World Concern
- Founded: 1955
- Founder: Dr. Wilbert Saunders and Jim McCoy
- Type: Non-governmental organization
- Location: Seattle, Washington, US;
- Region served: 17 countries
- Key people: Kelli Tolf (President)
- Website: worldconcern.org

= World Concern =

Christian global relief and development organization

World Concern is a Christian global relief and development organization operating in Africa, Southeast Asia, and Haiti, with its headquarters located in Seattle, Washington, United States. World Concern serves approximately 6 million people worldwide and has a staff of 877, with 846 of those being international and 31 based at headquarters.

World Concern is part of CRISTA Ministries, a Christian non-profit organization that oversees five ministries, and a charter member of the Evangelical Council for Financial Accountability (ECFA).

World Concern is also a founding member of the ONE Campaign.

== History ==

Dr. Wilbert Saunders and pharmacist Jim McCoy founded an organization called Medicine for Missions in 1955 in Seattle, Washington. The two shared a concern that surplus medications being thrown away could be used to save lives in underdeveloped countries. They founded Medicines for Missions and began supplying medicines to clinics and hospitals overseas.

The organization was renamed World Concern in 1976 after expanding work to include emergency relief in response to famines, hurricanes and earthquakes. Art Beals, a former missionary and pastor, became World Concern's executive director in 1975, and remained in the position until 1984. He was an important figure in driving the early growth of World Concern. David Eller, the agency's past president, oversaw World Concern since 2007. Jacinta Tegman became president in October 2013. The current president of World Concern is Nick Archer.

==Activities==

World Concern's programs focus on community development in some of the poorest countries in the world. Programs include disaster response, health services, education and vocational training, food security and water, child protection and microcredit.

World Concern has regional offices in Asia (Bangkok, Thailand) and Africa (Nairobi, Kenya), as well as field offices in each operational country, which include Haiti, Bangladesh, Laos, Myanmar, Sri Lanka, Thailand, Vietnam, Chad, Kenya, Somalia, and South Sudan. Each office is staffed by a country director and mostly nationals, with a few expatriates.

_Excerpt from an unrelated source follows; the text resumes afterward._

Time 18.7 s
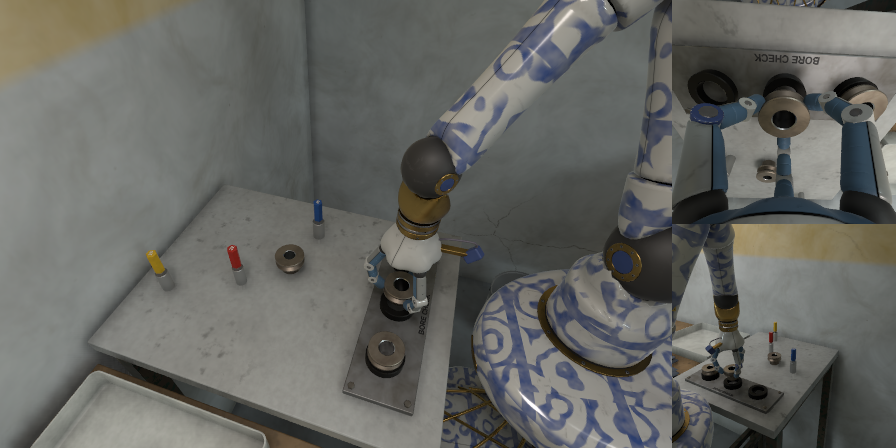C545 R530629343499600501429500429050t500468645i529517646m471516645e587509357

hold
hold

Projects are developed based on the specific needs of a country's poorest populations located in underdeveloped areas. In Chad, for example, World Concern works in camps for refugees from the Darfur region of Sudan and internally displaced Chadians. In partnership with organizations such as USAID, World Concern implements a "Cash for Work" program that employs people living in the camp to perform labor, such as building rock bunds to reduce erosion. Workers receive vouchers, which they can convert to cash to purchase food, clothing and other necessities.

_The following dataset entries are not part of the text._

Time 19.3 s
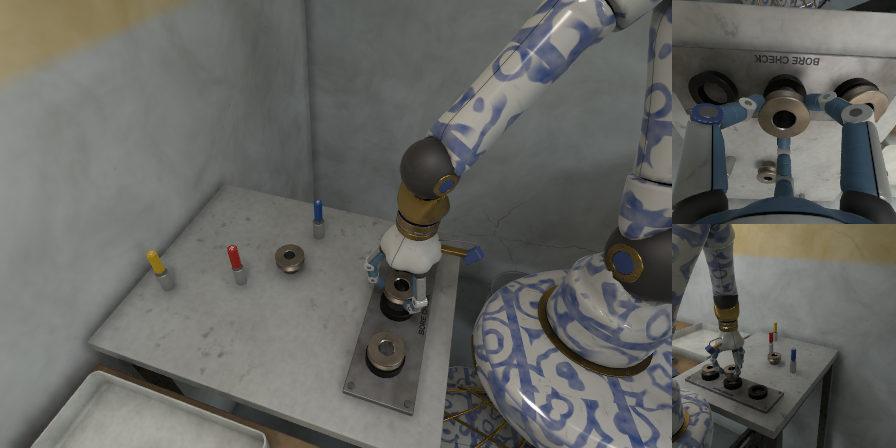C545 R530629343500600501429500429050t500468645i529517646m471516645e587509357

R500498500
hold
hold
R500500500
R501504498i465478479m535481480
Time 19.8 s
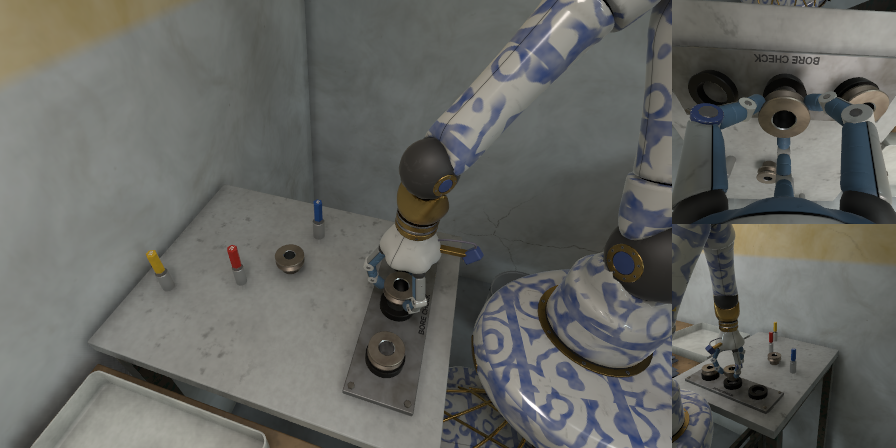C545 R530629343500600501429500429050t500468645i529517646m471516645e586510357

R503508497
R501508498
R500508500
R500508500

World Concern has also responded to major disasters, including the 2010 Haiti earthquake.

Initially providing emergency supplies of food, water, tarps and medical supplies, the agency's work during the first year after the earthquake included employing Haitians to clear rubble, repairing damaged homes, building steel-framed transitional shelters, repairing churches, and giving out business grants. The organization distributed cholera prevention and treatment information and supplies after an outbreak of the disease hit the country in October, 2010.

World Concern's programs seek to implement sustainable ways to lift people out of poverty, with a goal of enabling members of the communities in which they work to support themselves. Examples of this include supporting rural schools and teachers, providing job skills for caregivers of AIDS orphans, establishing financial service associations or village banks, providing small business training and support, improved agricultural techniques, and water and sanitation projects.

==Funding==

World Concern's work is funded by donations from individuals, foundations and by government grants. Government grants include funding from USAID and OFDA. Donations from individuals for the Haiti earthquake response totaled more than $2 million. Through its parent organization, CRISTA Ministries, World Concern received a rating of four stars by Charity Navigator, with 94% of donations going toward programs.